The second major difference is the objective of the analysis. If the aim is predictive performance, that is, the model’s ability to avoid mistakes (or to make as few as possible), then understanding the model is less important. From this perspective, models based on machine learning techniques are certainly highly recommended because they are performance-oriented, but hard to understand for the end user (at least the more complex techniques). If on the other hand the point is to get a grasp of a phenomenon, to read the model and its implications, and to interpret the impacts of individual variables, traditional models are the way to go because they are structured a priori in form and estimated by means of data in substance. Here we need to underscore that modern analytical tools focus more on the interpretative aspect of machine learning models.
There are also differences in the time horizons when decisions are made, and differences with respect to the weight of each decision. Let’s say for example we’re hunting for suspicious transactions. If we need to analyze thousands of credit card purchases or financial markets in real time to find what we’re looking for, we have masses of data on hand, and of course we’re interested in performance, that is, accurately identifying these operations. So here machine learning models are ideal for our purpose. But if instead we want to grasp the logic behind these shady deals, what characteristics (variables) to monitor for prevention or intervention with rules and regulations, we have to understand the model, so traditional models or the more basic and interpretable machine learning models are the best fit (random forest).

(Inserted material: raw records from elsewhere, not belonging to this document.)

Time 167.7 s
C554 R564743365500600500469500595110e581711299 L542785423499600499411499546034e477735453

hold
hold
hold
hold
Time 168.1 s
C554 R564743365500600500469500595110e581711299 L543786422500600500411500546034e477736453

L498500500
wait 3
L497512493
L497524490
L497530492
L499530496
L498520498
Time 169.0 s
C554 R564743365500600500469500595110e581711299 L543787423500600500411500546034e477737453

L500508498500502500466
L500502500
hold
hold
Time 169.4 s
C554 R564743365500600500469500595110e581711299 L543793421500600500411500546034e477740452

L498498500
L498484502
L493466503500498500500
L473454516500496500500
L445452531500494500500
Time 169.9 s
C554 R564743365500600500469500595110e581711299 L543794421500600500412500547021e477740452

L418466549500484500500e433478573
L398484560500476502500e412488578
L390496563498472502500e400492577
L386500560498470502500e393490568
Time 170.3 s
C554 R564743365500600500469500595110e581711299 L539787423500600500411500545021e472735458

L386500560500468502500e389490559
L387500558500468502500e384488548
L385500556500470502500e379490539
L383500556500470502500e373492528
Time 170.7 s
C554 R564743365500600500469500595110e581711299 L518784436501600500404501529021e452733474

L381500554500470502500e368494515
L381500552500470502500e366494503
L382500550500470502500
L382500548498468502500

Essentially, simplifying somewhat, the more sophisticated algorithms from machine learning are very useful for analysis operational processes. On the other hand, classical models are often utilized to understand phenomena (or when the amount of data leaves on hand us with no other option).

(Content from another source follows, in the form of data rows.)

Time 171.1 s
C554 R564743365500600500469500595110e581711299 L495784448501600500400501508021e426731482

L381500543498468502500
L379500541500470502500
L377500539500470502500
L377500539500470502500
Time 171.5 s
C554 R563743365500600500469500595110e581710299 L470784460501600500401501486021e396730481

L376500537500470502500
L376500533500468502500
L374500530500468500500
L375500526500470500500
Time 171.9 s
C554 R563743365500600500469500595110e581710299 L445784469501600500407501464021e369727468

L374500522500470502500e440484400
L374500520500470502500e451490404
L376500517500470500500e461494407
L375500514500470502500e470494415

Added to this is the fact that classic statistics is fundamental in the exploratory phase and for data preparation, which is an essential step for applying even the most complex models. (To cook gourmet food, we need to prep and taste the ingredients first. Or to use a common catchphrase among analysts, “garbage in, garbage out” is a rule that applies to machine learning too.) So as we can see, machine learning is an addition to – not a substitute for - statistics in the toolkit that data and business analysts use to accomplish their true task: to extract from the data everything possible to support decisions, in a world that is increasingly complex on one hand, and data rich on the other.